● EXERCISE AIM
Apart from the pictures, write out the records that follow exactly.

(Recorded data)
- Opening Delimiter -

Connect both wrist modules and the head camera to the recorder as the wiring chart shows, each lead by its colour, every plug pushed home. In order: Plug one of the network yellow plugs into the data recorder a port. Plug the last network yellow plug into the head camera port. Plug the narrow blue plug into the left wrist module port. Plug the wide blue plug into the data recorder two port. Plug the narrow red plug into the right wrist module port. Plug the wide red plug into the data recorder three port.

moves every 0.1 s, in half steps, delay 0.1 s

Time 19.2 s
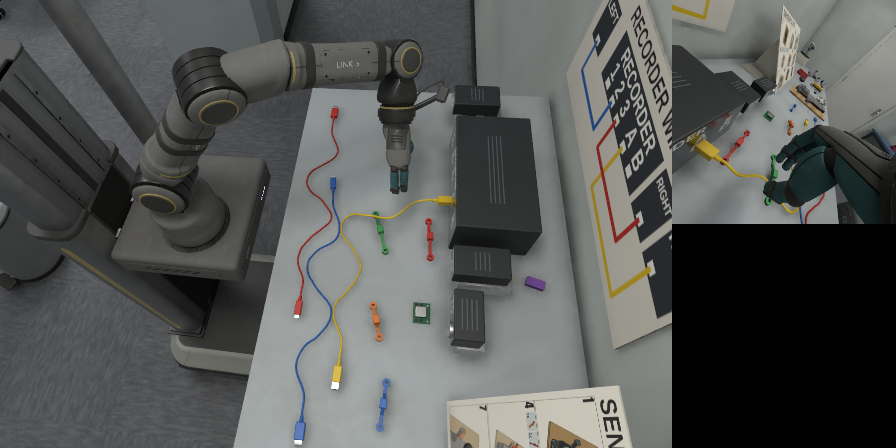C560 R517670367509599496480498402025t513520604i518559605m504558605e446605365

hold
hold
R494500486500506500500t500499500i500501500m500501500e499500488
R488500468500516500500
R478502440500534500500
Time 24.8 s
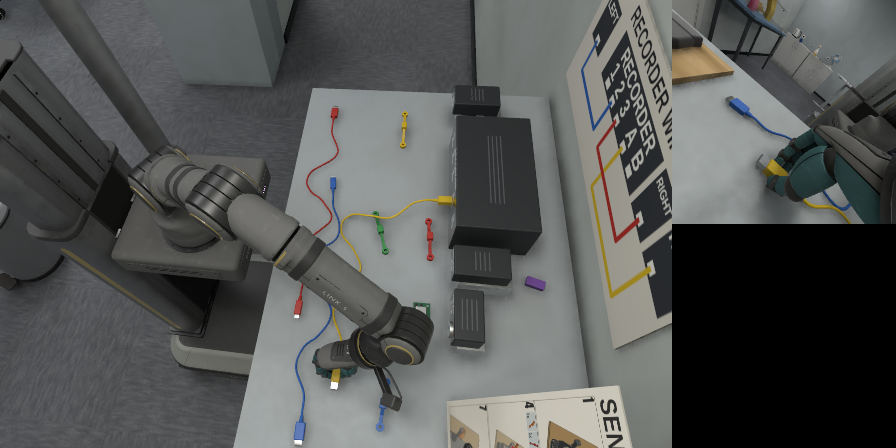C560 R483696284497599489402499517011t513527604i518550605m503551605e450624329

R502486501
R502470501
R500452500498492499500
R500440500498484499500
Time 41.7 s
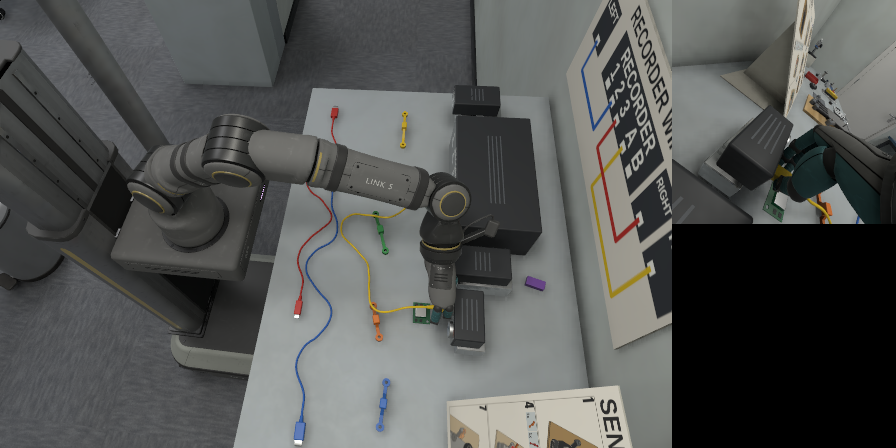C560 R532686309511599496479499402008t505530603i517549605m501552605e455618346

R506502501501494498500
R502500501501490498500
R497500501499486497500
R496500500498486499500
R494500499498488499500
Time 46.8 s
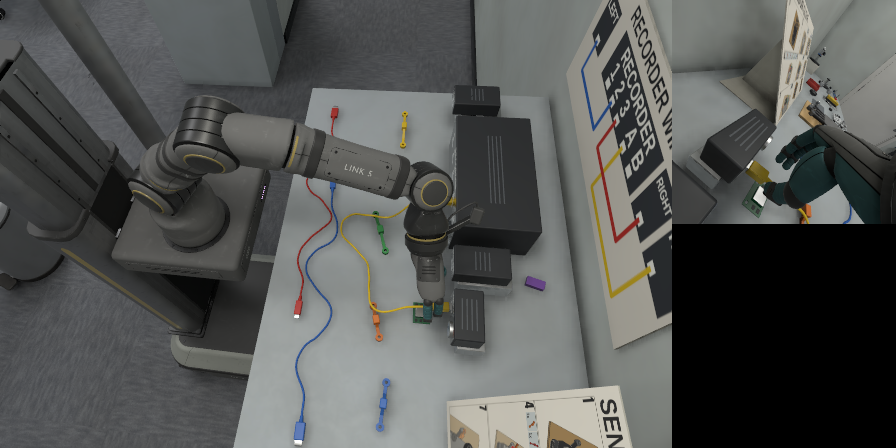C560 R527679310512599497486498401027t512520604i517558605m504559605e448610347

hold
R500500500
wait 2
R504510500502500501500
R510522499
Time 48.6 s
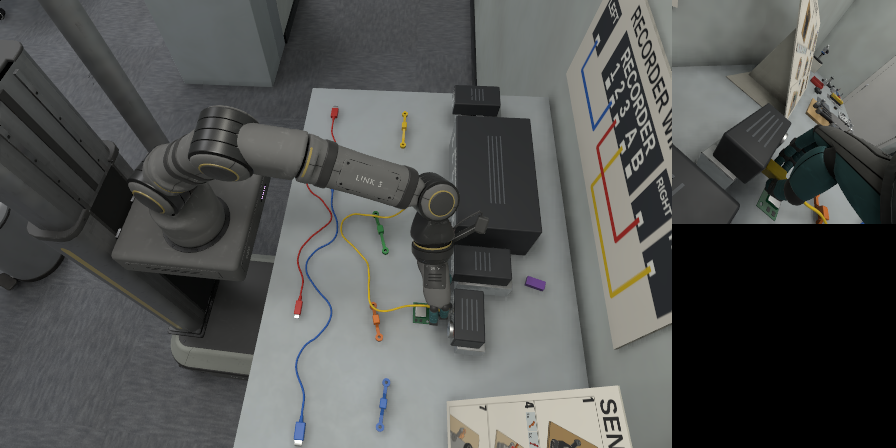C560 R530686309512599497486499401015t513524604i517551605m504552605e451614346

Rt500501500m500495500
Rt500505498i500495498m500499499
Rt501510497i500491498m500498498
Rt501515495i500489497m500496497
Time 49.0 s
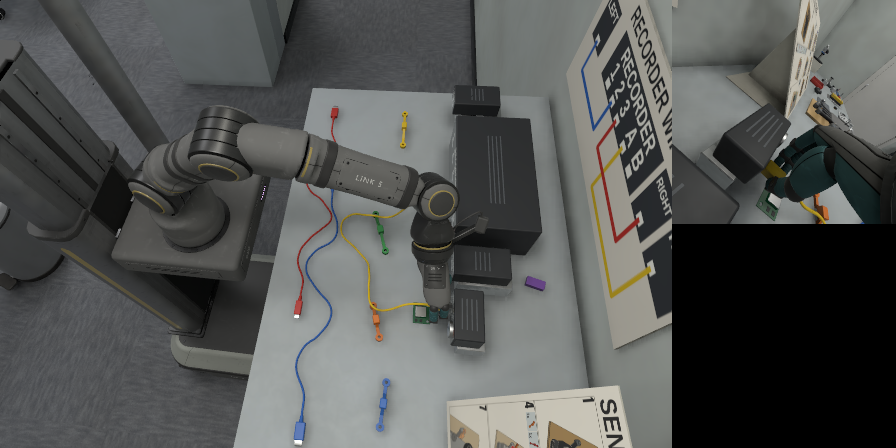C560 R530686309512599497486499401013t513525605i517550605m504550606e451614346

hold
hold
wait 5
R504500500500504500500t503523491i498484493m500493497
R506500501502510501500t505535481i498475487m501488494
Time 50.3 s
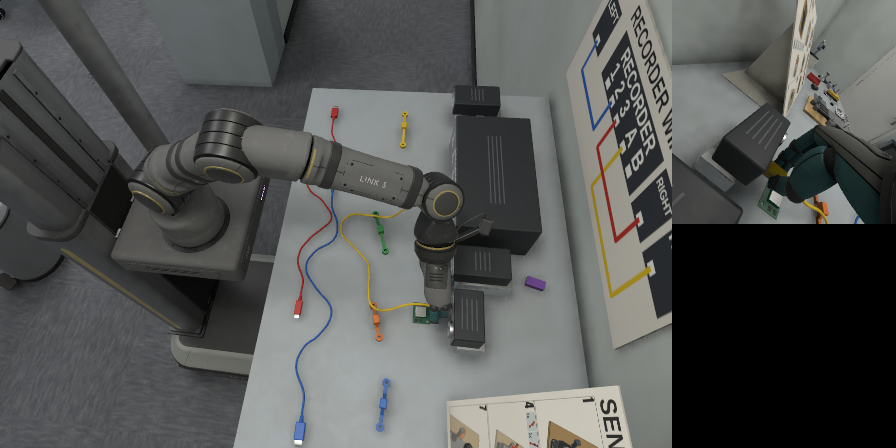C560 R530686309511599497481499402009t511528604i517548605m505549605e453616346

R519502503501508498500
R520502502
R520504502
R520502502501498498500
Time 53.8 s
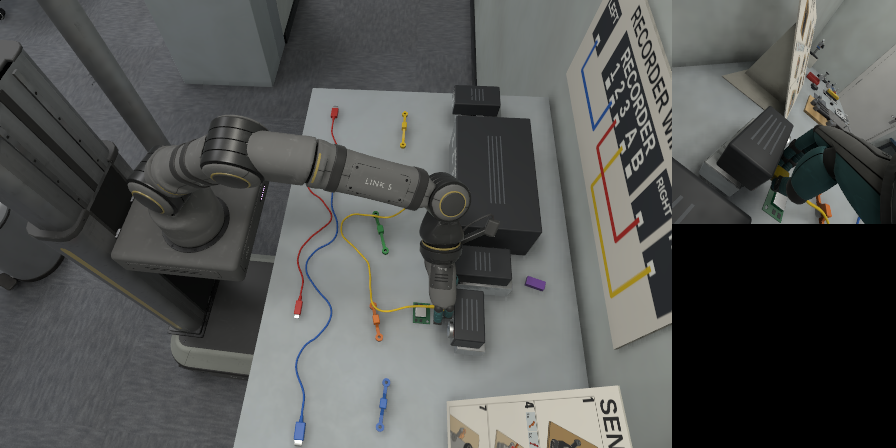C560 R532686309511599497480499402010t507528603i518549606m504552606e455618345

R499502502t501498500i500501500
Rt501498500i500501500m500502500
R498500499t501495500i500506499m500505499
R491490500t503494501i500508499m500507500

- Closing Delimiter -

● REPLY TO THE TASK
Connect both wrist modules and the head camera to the recorder as the wiring chart shows, each lead by its colour, every plug pushed home. In order: Plug one of the network yellow plugs into the data recorder a port. Plug the last network yellow plug into the head camera port. Plug the narrow blue plug into the left wrist module port. Plug the wide blue plug into the data recorder two port. Plug the narrow red plug into the right wrist module port. Plug the wide red plug into the data recorder three port.

moves every 0.1 s, in half steps, delay 0.1 s

Time 19.2 s
C560 R517670367509599496480498402025t513520604i518559605m504558605e446605365

hold
hold
R494500486500506500500t500499500i500501500m500501500e499500488
R488500468500516500500
R478502440500534500500
Time 24.8 s
C560 R483696284497599489402499517011t513527604i518550605m503551605e450624329

R502486501
R502470501
R500452500498492499500
R500440500498484499500
Time 41.7 s
C560 R532686309511599496479499402008t505530603i517549605m501552605e455618346

R506502501501494498500
R502500501501490498500
R497500501499486497500
R496500500498486499500
R494500499498488499500
Time 46.8 s
C560 R527679310512599497486498401027t512520604i517558605m504559605e448610347

hold
R500500500
wait 2
R504510500502500501500
R510522499
Time 48.6 s
C560 R530686309512599497486499401015t513524604i517551605m504552605e451614346

Rt500501500m500495500
Rt500505498i500495498m500499499
Rt501510497i500491498m500498498
Rt501515495i500489497m500496497
Time 49.0 s
C560 R530686309512599497486499401013t513525605i517550605m504550606e451614346

hold
hold
wait 5
R504500500500504500500t503523491i498484493m500493497
R506500501502510501500t505535481i498475487m501488494
Time 50.3 s
C560 R530686309511599497481499402009t511528604i517548605m505549605e453616346

R519502503501508498500
R520502502
R520504502
R520502502501498498500
Time 53.8 s
C560 R532686309511599497480499402010t507528603i518549606m504552606e455618345

R499502502t501498500i500501500
Rt501498500i500501500m500502500
R498500499t501495500i500506499m500505499
R491490500t503494501i500508499m500507500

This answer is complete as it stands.